ExNlp.Cooccurrence (ex_nlp v0.1.0)
View SourceTerm co-occurrence analysis.
This module provides functions for analyzing how terms co-occur in documents, useful for building related term networks and understanding term associations.
Examples
# Build co-occurrence matrix
iex> corpus = [["cat", "dog"], ["cat", "bird", "dog"], ["bird"]]
iex> matrix = ExNlp.Cooccurrence.cooccurrence_matrix(corpus)
iex> matrix["cat"]["dog"]
2
# Find co-occurring terms
iex> corpus = [["cat", "dog"], ["cat", "bird", "dog"]]
iex> ExNlp.Cooccurrence.cooccurring_terms("cat", corpus, 2)
[{"dog", 2}, {"bird", 1}]
Summary
Functions
Builds a co-occurrence matrix from a corpus.
Finds terms that co-occur with a given term, sorted by frequency.
Calculates mutual information (MI) score for a term pair.

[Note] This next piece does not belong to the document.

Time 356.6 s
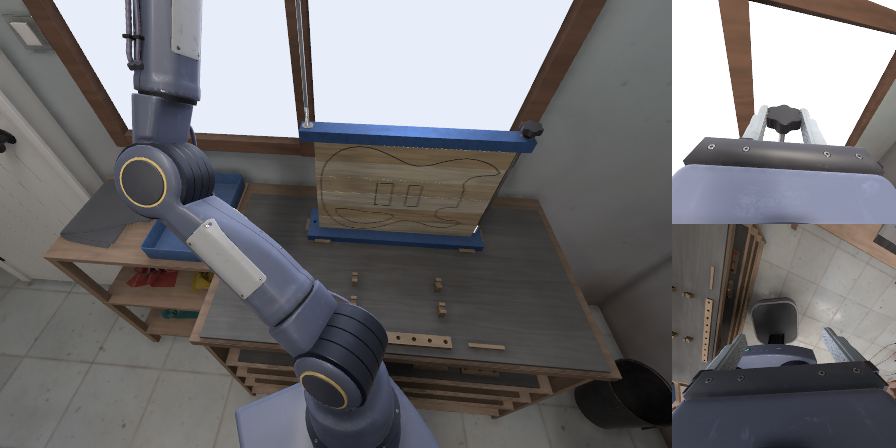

Calculates co-occurrence within a sliding window.
Types
Functions
@spec cooccurrence_matrix(corpus()) :: %{ required(String.t()) => %{required(String.t()) => non_neg_integer()} }
Builds a co-occurrence matrix from a corpus.
Returns a nested map where matrix[word1][word2] is the number of times
word1 and word2 co-occur in the same document.
Examples
iex> corpus = [["cat", "dog"], ["cat", "bird", "dog"]]
iex> matrix = ExNlp.Cooccurrence.cooccurrence_matrix(corpus)
iex> matrix["cat"]["dog"]
2
iex> matrix["dog"]["cat"]
2
@spec cooccurring_terms(String.t(), corpus(), non_neg_integer()) :: [ {String.t(), non_neg_integer()} ]
Finds terms that co-occur with a given term, sorted by frequency.
Returns a list of {term, count} tuples where count is the number of
documents where both terms appear.
Examples
iex> corpus = [["cat", "dog"], ["cat", "bird", "dog"], ["bird"]]
iex> ExNlp.Cooccurrence.cooccurring_terms("cat", corpus, 10)
[{"dog", 2}, {"bird", 1}]
Calculates mutual information (MI) score for a term pair.
Mutual information measures how much information about one term is provided by knowing the other term. Higher values indicate stronger association.
Examples
iex> corpus = [["cat", "dog"], ["cat", "dog"], ["cat"], ["dog"]]
iex> mi = ExNlp.Cooccurrence.mutual_information("cat", "dog", corpus)
iex> mi > 0.0 and mi < 1.0
true
@spec window_cooccurrence( corpus(), keyword() ) :: %{required(String.t()) => %{required(String.t()) => non_neg_integer()}}
Calculates co-occurrence within a sliding window.
Returns a map of term pairs to their co-occurrence count within the window.
Options
:window_size- Size of the sliding window in tokens (default: 5)
Examples
iex> corpus = [["the", "quick", "brown", "fox", "jumps"]]
iex> matrix = ExNlp.Cooccurrence.window_cooccurrence(corpus, window_size: 2)
iex> matrix["quick"]["brown"]
1